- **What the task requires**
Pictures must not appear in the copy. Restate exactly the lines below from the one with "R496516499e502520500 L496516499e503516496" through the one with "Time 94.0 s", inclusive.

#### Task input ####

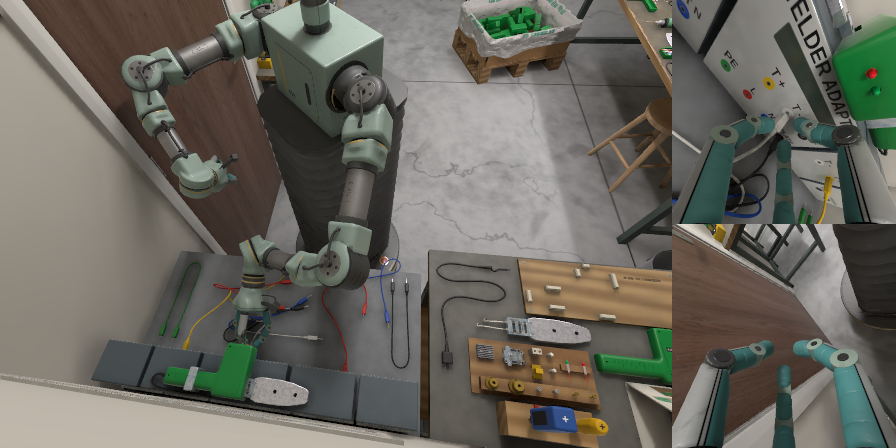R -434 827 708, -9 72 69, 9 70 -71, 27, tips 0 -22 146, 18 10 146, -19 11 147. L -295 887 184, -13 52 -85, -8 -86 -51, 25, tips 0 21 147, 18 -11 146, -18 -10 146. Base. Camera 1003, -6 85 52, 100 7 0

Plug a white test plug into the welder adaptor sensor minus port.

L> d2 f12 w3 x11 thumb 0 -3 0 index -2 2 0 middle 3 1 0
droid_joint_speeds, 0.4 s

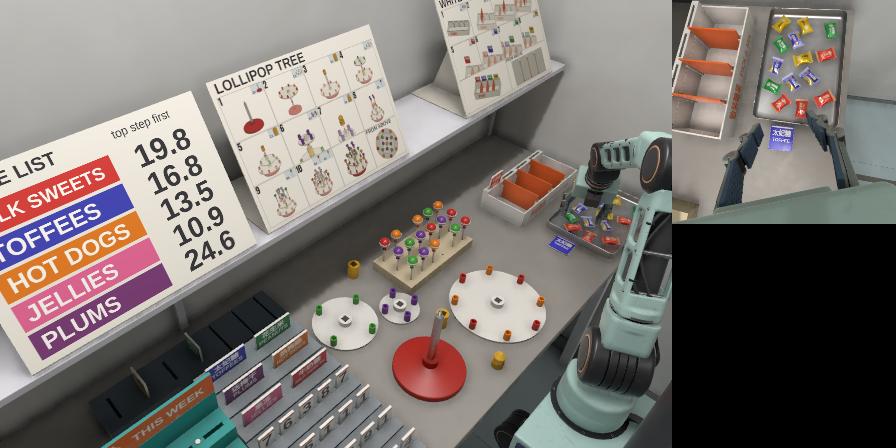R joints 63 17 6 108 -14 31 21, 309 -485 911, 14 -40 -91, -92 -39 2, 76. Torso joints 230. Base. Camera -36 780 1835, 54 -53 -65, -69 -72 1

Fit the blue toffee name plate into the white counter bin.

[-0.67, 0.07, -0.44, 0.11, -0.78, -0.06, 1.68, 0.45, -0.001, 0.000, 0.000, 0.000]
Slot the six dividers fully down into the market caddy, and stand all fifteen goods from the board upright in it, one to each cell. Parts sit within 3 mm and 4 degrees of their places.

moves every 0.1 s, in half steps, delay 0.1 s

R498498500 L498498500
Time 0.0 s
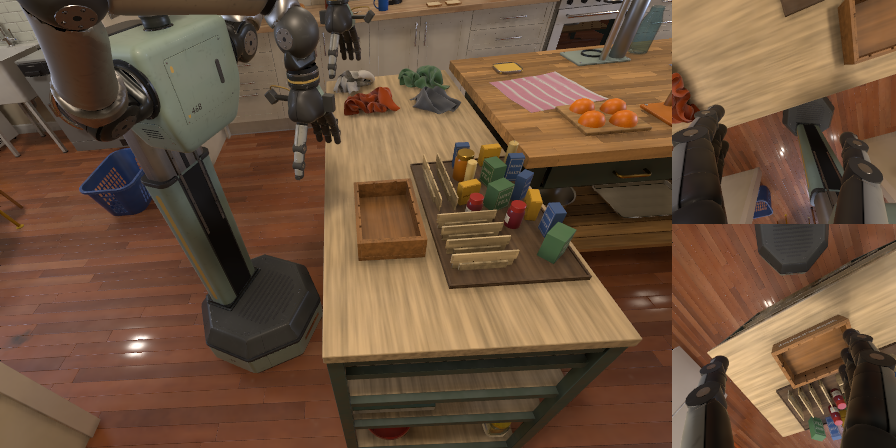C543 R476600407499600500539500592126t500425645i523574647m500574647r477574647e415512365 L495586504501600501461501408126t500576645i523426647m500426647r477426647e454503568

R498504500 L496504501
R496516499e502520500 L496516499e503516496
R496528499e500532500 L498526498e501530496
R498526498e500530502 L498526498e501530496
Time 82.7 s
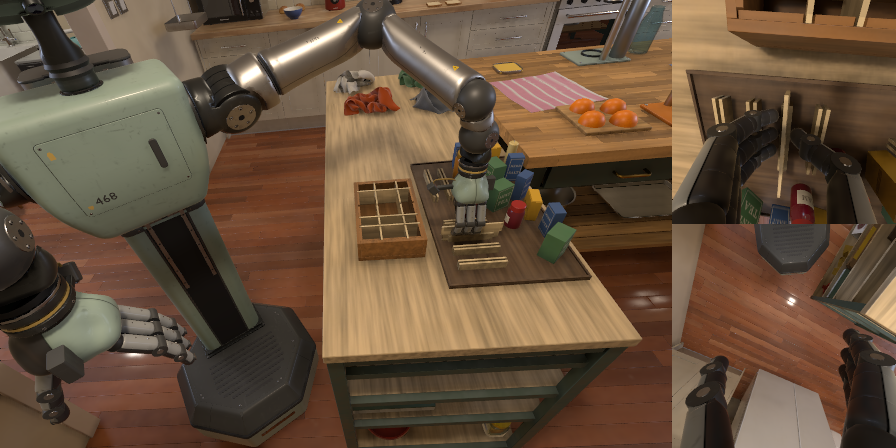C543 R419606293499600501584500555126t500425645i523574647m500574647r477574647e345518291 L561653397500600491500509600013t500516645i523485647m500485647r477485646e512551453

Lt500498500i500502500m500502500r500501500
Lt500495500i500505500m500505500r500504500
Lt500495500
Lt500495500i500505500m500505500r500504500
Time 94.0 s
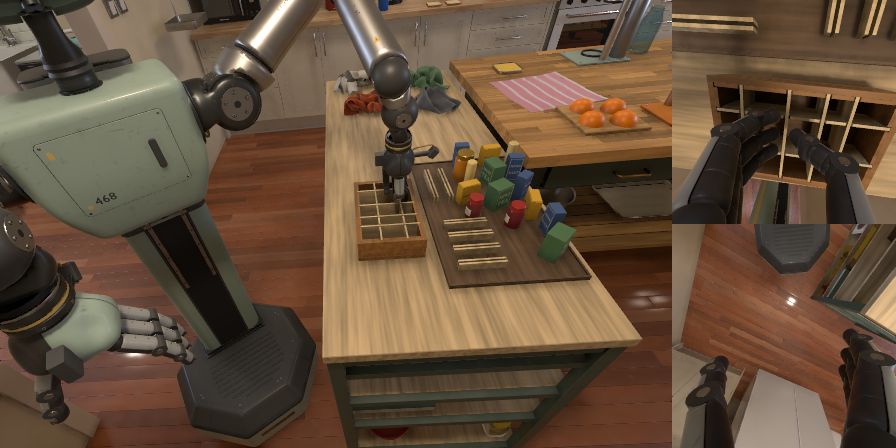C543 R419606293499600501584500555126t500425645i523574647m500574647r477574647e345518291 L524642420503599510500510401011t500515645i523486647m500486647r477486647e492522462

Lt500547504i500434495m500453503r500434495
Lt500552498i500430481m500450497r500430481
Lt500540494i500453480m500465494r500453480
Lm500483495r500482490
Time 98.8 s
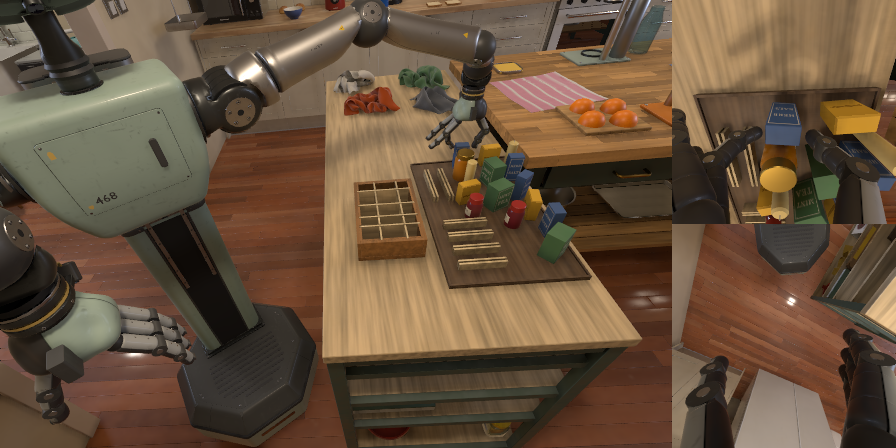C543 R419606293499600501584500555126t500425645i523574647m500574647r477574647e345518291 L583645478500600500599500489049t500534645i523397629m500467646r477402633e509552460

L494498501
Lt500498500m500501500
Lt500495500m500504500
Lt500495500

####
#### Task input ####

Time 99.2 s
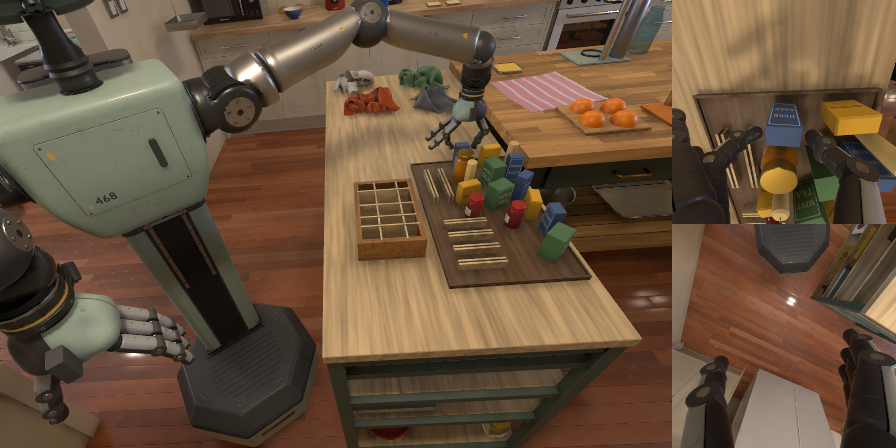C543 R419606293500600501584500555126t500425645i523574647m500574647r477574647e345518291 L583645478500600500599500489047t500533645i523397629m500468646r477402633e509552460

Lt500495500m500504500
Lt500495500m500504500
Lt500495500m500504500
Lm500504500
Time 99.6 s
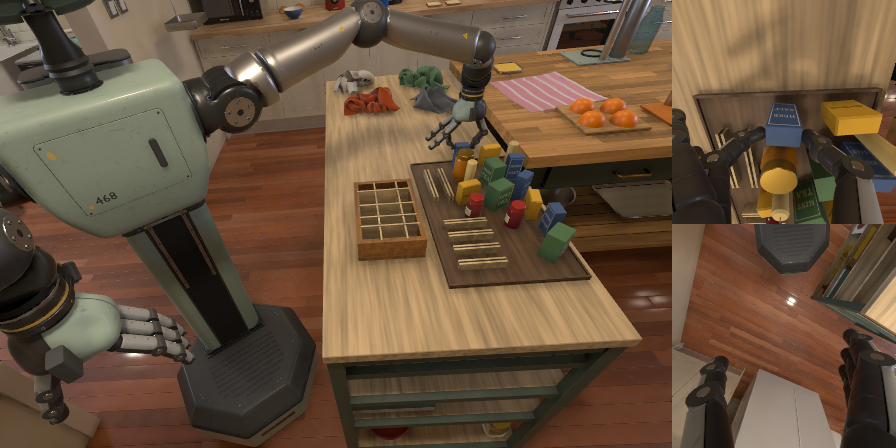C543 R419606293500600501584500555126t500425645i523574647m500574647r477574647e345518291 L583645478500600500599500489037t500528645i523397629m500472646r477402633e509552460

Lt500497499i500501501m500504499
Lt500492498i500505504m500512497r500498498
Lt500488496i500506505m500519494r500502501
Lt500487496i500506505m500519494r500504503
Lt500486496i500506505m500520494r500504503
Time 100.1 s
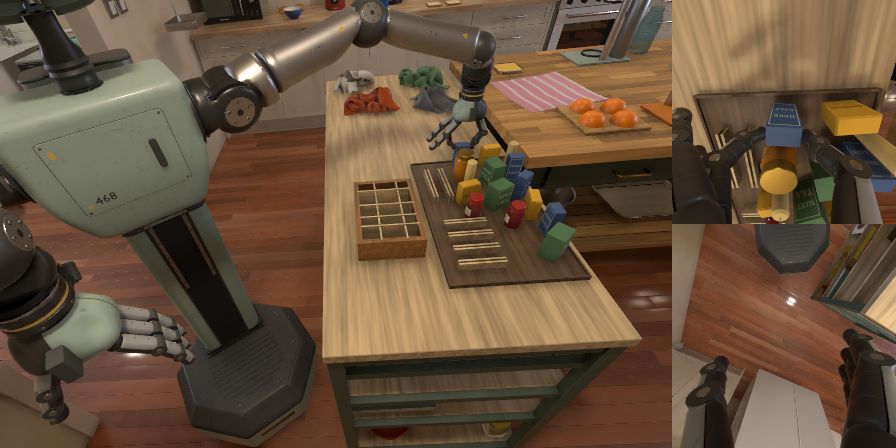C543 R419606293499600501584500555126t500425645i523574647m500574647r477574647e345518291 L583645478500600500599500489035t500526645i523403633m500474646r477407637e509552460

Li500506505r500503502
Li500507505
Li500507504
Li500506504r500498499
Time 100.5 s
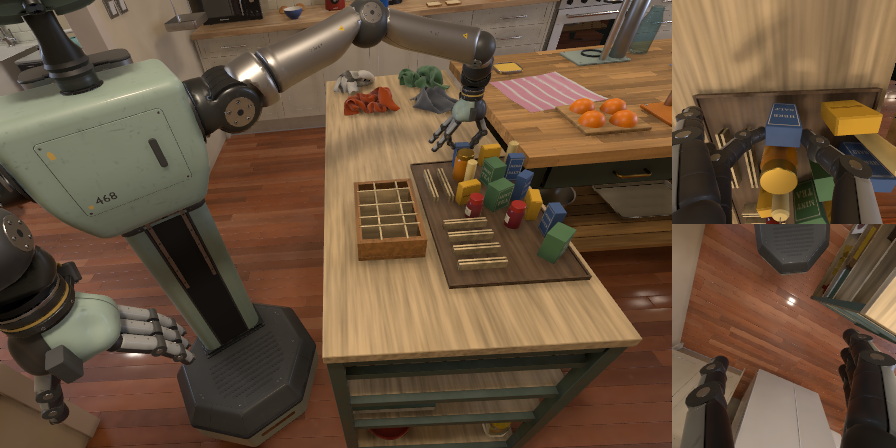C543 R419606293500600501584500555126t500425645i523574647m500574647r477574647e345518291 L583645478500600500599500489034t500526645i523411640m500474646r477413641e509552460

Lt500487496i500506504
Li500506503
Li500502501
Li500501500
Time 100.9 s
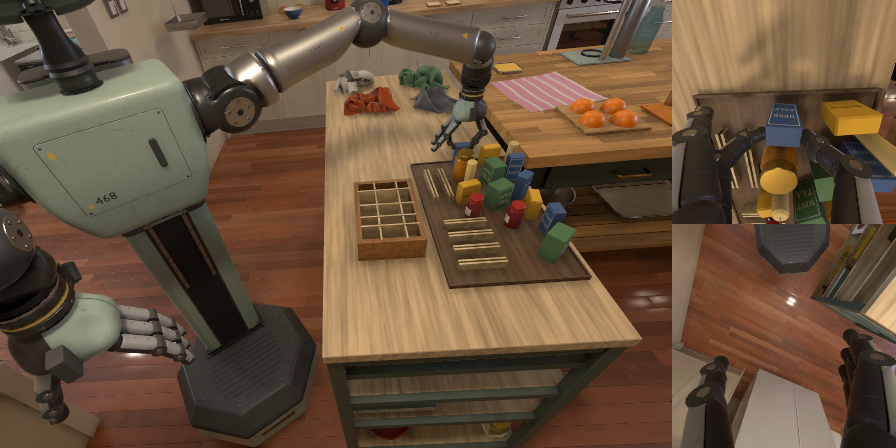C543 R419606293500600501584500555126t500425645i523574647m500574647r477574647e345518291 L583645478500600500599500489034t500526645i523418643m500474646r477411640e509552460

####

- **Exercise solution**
R496516499e502520500 L496516499e503516496
R496528499e500532500 L498526498e501530496
R498526498e500530502 L498526498e501530496
Time 82.7 s
C543 R419606293499600501584500555126t500425645i523574647m500574647r477574647e345518291 L561653397500600491500509600013t500516645i523485647m500485647r477485646e512551453

Lt500498500i500502500m500502500r500501500
Lt500495500i500505500m500505500r500504500
Lt500495500
Lt500495500i500505500m500505500r500504500
Time 94.0 s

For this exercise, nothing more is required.